The, LH platform team was headed by François Castaing, who was previously responsible for product engineering and development at American Motors Corporation (AMC). Working with an engineering team of only 700, it took just over three years from the styling studio to the showrooms. To give focus for the platform engineering team, the benchmark target was the Eagle Premier.
As the 1990s dawned, Chrysler faced a renewed round of financial troubles. The US economy slipped into a recession following the 1987 Black Monday stock market crash and the Savings and Loan Crisis, but the company's main problems were due to a lack of engineering innovation and careless spending during the years of prosperity in the 80s. Most of Chrysler's lineup was based on the proven, but dated K-car platform, plus debt accumulated from expensive purchases including Italian automakers Lamborghini and Maserati, along with American Motors, and critics routinely criticized their inability to produce cars that were competitive with Japanese companies or Ford, which had just struck a coup-des-grace with the Taurus line.
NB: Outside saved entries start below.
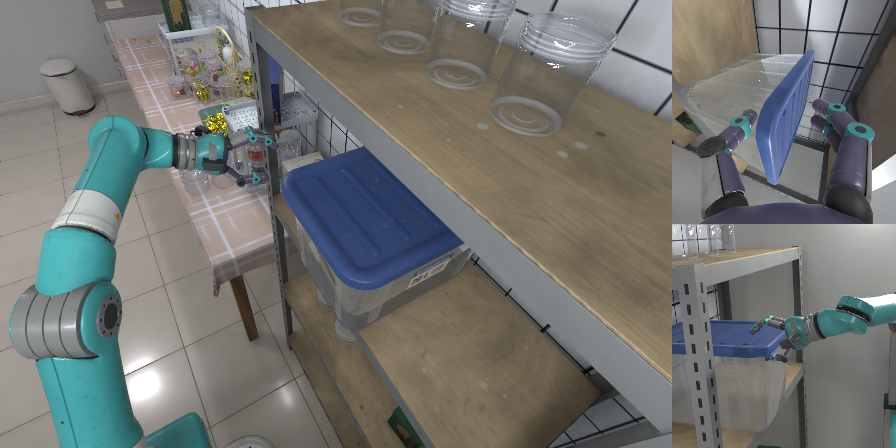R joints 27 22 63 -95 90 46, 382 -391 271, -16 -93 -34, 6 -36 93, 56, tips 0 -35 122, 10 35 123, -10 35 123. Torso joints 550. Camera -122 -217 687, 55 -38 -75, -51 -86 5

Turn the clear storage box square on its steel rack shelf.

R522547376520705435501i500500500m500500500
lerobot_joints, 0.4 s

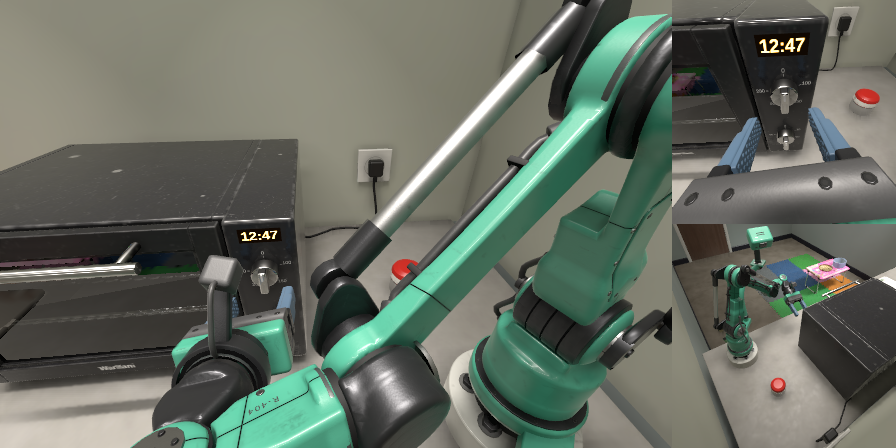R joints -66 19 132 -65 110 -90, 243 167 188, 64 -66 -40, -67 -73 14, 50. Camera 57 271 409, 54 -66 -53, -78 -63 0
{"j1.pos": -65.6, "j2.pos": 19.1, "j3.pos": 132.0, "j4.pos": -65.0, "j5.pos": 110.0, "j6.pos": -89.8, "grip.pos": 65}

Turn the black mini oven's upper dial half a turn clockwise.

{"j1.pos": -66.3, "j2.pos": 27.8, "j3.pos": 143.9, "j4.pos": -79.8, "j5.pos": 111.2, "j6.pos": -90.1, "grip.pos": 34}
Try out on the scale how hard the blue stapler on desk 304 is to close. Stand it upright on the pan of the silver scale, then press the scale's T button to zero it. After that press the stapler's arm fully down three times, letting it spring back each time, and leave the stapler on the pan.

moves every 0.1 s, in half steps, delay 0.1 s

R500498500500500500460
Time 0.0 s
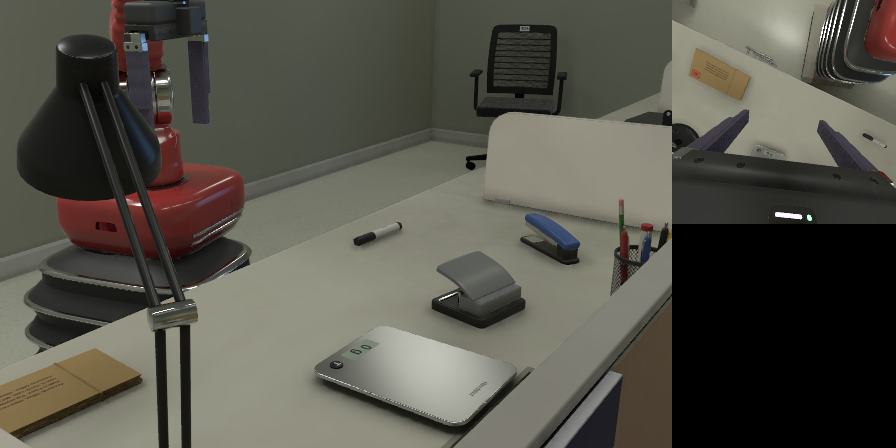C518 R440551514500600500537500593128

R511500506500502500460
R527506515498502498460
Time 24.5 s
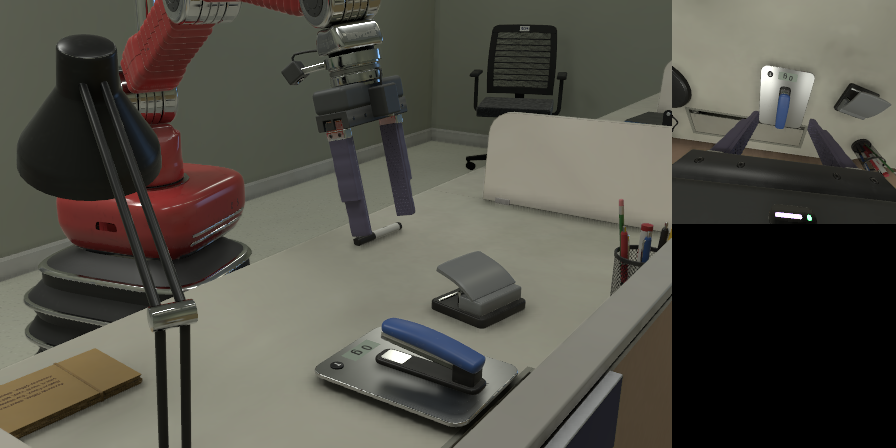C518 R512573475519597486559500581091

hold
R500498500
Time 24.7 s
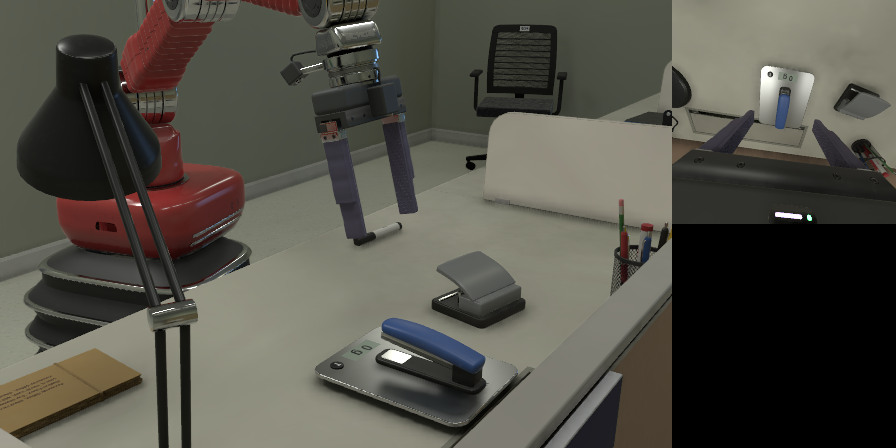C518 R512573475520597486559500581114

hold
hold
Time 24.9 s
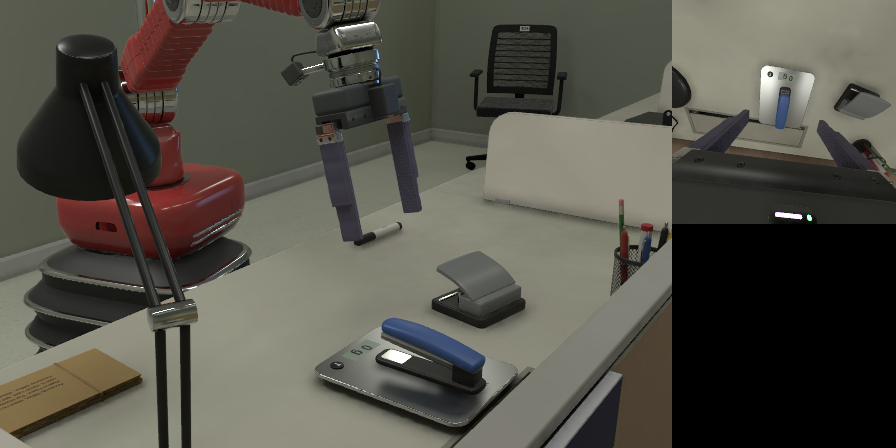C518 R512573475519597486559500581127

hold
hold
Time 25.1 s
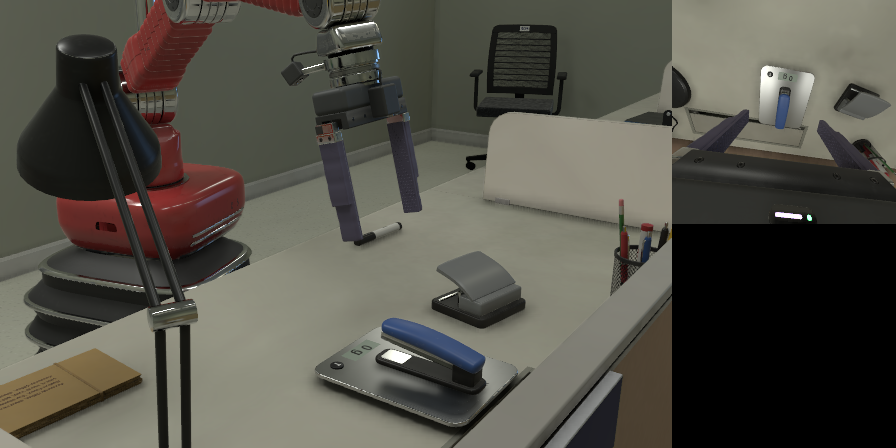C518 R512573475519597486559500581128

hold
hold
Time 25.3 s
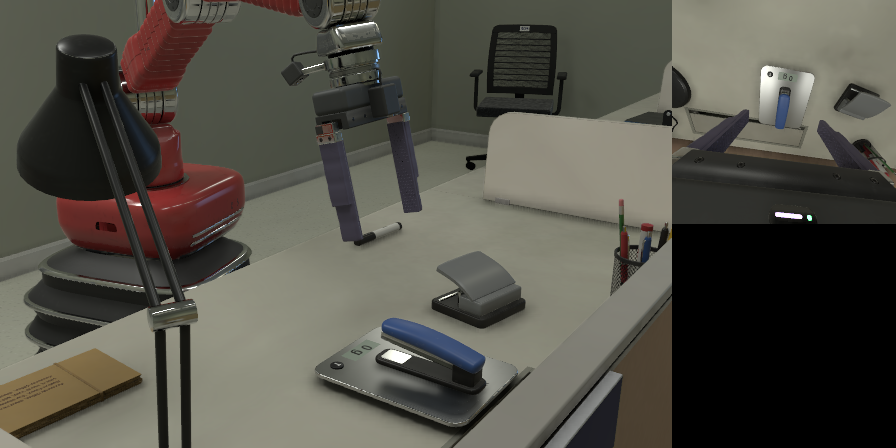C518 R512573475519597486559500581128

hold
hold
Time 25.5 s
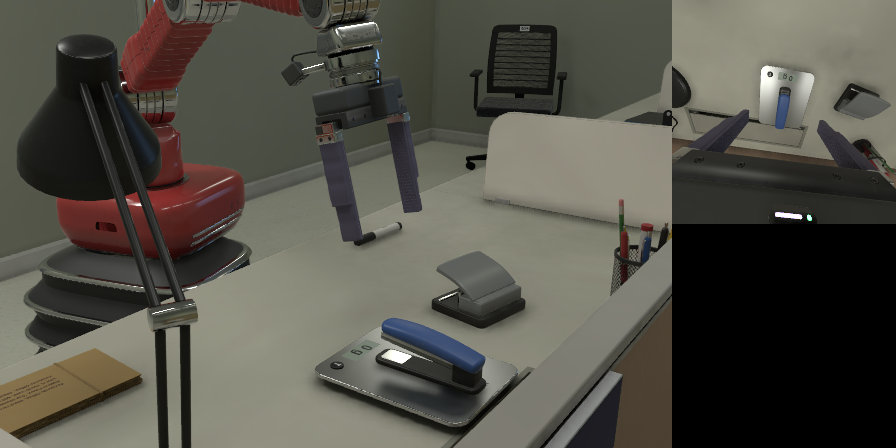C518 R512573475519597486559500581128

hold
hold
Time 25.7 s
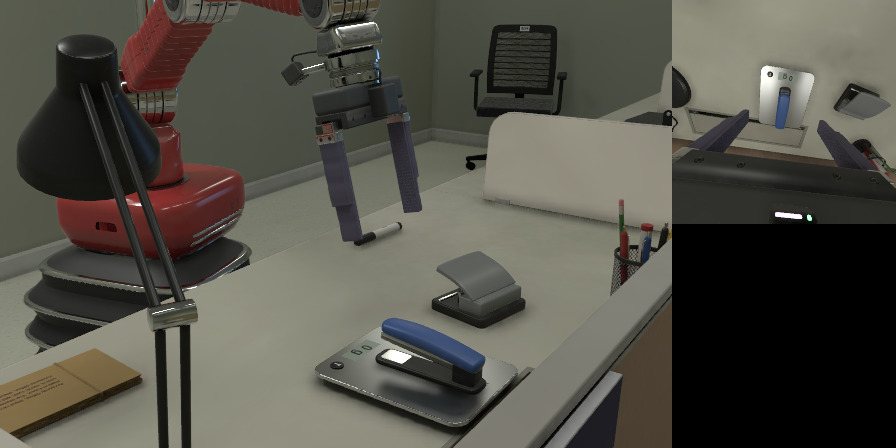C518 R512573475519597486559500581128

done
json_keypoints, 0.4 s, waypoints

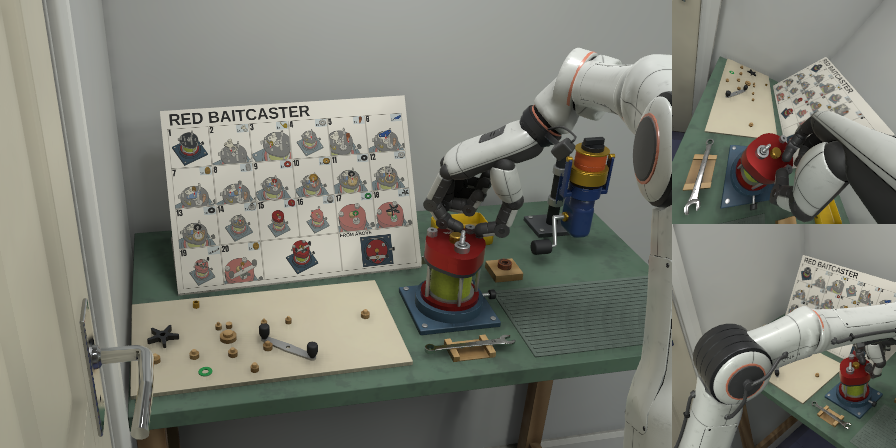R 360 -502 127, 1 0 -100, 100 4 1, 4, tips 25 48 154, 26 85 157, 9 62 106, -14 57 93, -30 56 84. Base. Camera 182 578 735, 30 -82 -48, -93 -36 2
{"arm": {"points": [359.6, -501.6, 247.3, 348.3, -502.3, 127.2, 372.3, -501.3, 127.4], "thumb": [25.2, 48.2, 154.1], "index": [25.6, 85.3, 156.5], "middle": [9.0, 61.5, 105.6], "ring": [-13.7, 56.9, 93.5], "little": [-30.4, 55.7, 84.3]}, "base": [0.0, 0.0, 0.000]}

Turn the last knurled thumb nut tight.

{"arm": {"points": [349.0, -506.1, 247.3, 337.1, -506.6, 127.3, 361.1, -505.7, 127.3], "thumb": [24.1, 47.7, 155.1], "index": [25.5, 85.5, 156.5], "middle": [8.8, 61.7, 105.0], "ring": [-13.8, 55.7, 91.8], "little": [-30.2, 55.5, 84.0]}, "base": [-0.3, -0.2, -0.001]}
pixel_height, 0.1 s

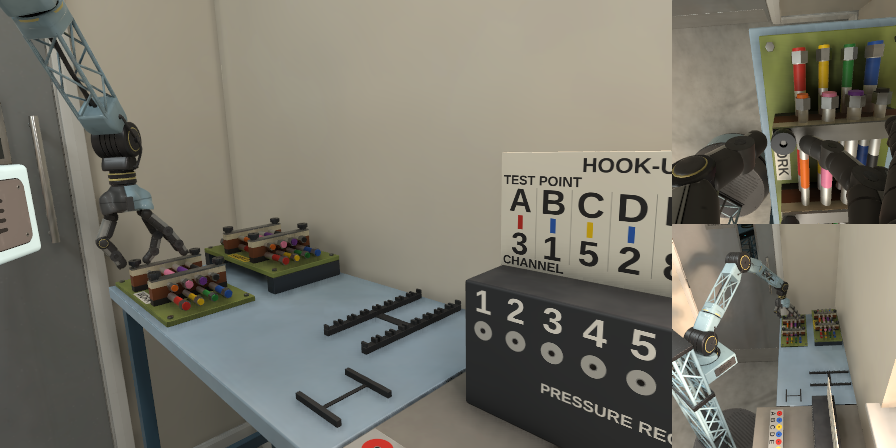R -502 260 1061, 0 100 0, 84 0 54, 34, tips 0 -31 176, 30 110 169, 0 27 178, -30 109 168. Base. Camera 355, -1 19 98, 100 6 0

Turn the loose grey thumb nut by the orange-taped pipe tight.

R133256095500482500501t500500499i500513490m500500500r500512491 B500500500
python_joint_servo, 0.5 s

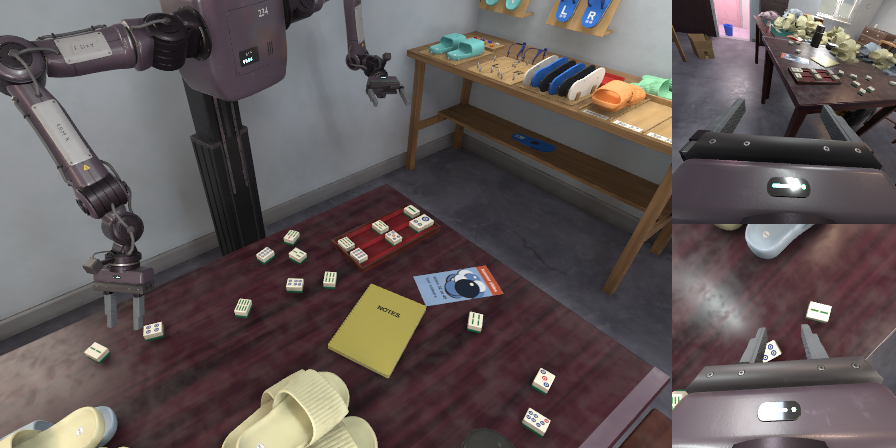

It was also widely believed that Chairman Lee Iacocca had stayed at the helm of Chrysler too long. Thus, it was time for the automaker to make a fresh start for the 1990s. In 1992, Iacocca (who had just turned 68) was finally persuaded to retire. Although some suspected that he would turn the reigns over to Bob Lutz, he instead designated the more conservative, straitlaced Bob Eaton as new chairman. This was because Chrysler faced an uncertain future and that its engineers were allowed to do what they felt was innovative. The LH vehicles were, generally, a great success for Chrysler and the cab-forward look influenced other car designs in the 1990s. Although the real "gold mine" of Chrysler's acquisition of AMC was the Jeep brand, their minivans and LH sedans also helped to bail the company out of almost certain bankruptcy in the 1990s.
Chrysler advertised the advantages of the LH's "cab-forward" architecture (short, sloping hood and long windshield), and even used the platform name for the Chrysler LHS sedan. This look dictated one major design decision: the LH uses a longitudinal engine rather than the transverse engine position, which is more typical for front-wheel drive cars. This arrangement meant that the design team had to use a chain to connect the automatic transmission with the front differential, a design reminiscent of the original Oldsmobile Toronado. The transverse engine position generally uses a chain to connect the engine with the transmission, a higher-velocity application subject to greater wear and noise.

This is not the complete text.